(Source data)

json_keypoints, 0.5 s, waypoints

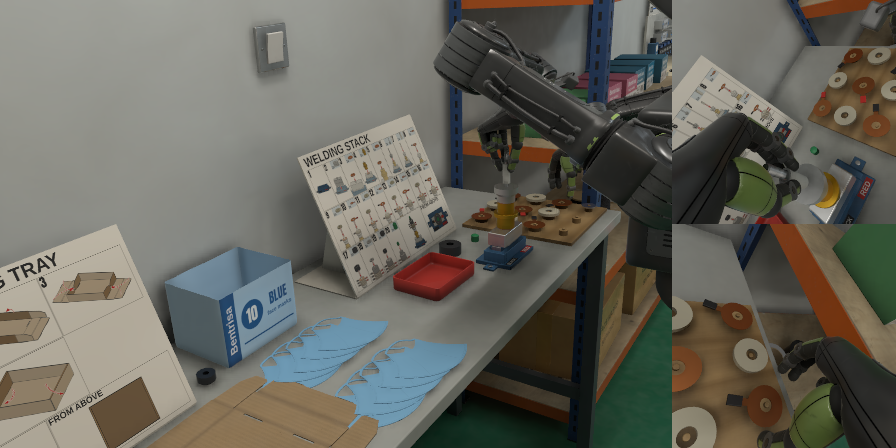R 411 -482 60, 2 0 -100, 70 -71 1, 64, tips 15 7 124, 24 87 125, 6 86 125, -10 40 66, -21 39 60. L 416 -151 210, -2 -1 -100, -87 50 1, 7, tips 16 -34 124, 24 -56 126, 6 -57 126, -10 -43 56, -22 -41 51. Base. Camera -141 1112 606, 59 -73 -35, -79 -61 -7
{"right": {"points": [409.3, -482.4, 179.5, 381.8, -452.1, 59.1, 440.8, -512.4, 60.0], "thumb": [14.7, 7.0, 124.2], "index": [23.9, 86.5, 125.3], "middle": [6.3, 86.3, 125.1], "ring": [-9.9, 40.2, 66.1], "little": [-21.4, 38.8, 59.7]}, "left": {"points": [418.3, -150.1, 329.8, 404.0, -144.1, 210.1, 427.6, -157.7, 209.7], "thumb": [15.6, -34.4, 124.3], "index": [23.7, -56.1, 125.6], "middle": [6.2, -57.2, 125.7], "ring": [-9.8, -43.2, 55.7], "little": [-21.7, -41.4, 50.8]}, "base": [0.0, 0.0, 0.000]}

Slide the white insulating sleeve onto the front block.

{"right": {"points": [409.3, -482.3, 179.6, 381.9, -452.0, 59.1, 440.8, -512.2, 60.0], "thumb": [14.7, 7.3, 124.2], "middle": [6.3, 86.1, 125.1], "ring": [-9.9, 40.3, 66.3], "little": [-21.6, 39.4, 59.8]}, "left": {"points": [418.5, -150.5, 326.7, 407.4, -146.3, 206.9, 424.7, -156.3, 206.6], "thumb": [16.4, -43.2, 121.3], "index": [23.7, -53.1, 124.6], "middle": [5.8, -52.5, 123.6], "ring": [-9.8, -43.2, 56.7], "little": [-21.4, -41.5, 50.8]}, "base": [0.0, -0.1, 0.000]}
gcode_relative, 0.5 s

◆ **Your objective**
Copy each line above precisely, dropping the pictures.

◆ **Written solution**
json_keypoints, 0.5 s, waypoints

R 411 -482 60, 2 0 -100, 70 -71 1, 64, tips 15 7 124, 24 87 125, 6 86 125, -10 40 66, -21 39 60. L 416 -151 210, -2 -1 -100, -87 50 1, 7, tips 16 -34 124, 24 -56 126, 6 -57 126, -10 -43 56, -22 -41 51. Base. Camera -141 1112 606, 59 -73 -35, -79 -61 -7
{"right": {"points": [409.3, -482.4, 179.5, 381.8, -452.1, 59.1, 440.8, -512.4, 60.0], "thumb": [14.7, 7.0, 124.2], "index": [23.9, 86.5, 125.3], "middle": [6.3, 86.3, 125.1], "ring": [-9.9, 40.2, 66.1], "little": [-21.4, 38.8, 59.7]}, "left": {"points": [418.3, -150.1, 329.8, 404.0, -144.1, 210.1, 427.6, -157.7, 209.7], "thumb": [15.6, -34.4, 124.3], "index": [23.7, -56.1, 125.6], "middle": [6.2, -57.2, 125.7], "ring": [-9.8, -43.2, 55.7], "little": [-21.7, -41.4, 50.8]}, "base": [0.0, 0.0, 0.000]}

Slide the white insulating sleeve onto the front block.

{"right": {"points": [409.3, -482.3, 179.6, 381.9, -452.0, 59.1, 440.8, -512.2, 60.0], "thumb": [14.7, 7.3, 124.2], "middle": [6.3, 86.1, 125.1], "ring": [-9.9, 40.3, 66.3], "little": [-21.6, 39.4, 59.8]}, "left": {"points": [418.5, -150.5, 326.7, 407.4, -146.3, 206.9, 424.7, -156.3, 206.6], "thumb": [16.4, -43.2, 121.3], "index": [23.7, -53.1, 124.6], "middle": [5.8, -52.5, 123.6], "ring": [-9.8, -43.2, 56.7], "little": [-21.4, -41.5, 50.8]}, "base": [0.0, -0.1, 0.000]}
gcode_relative, 0.5 s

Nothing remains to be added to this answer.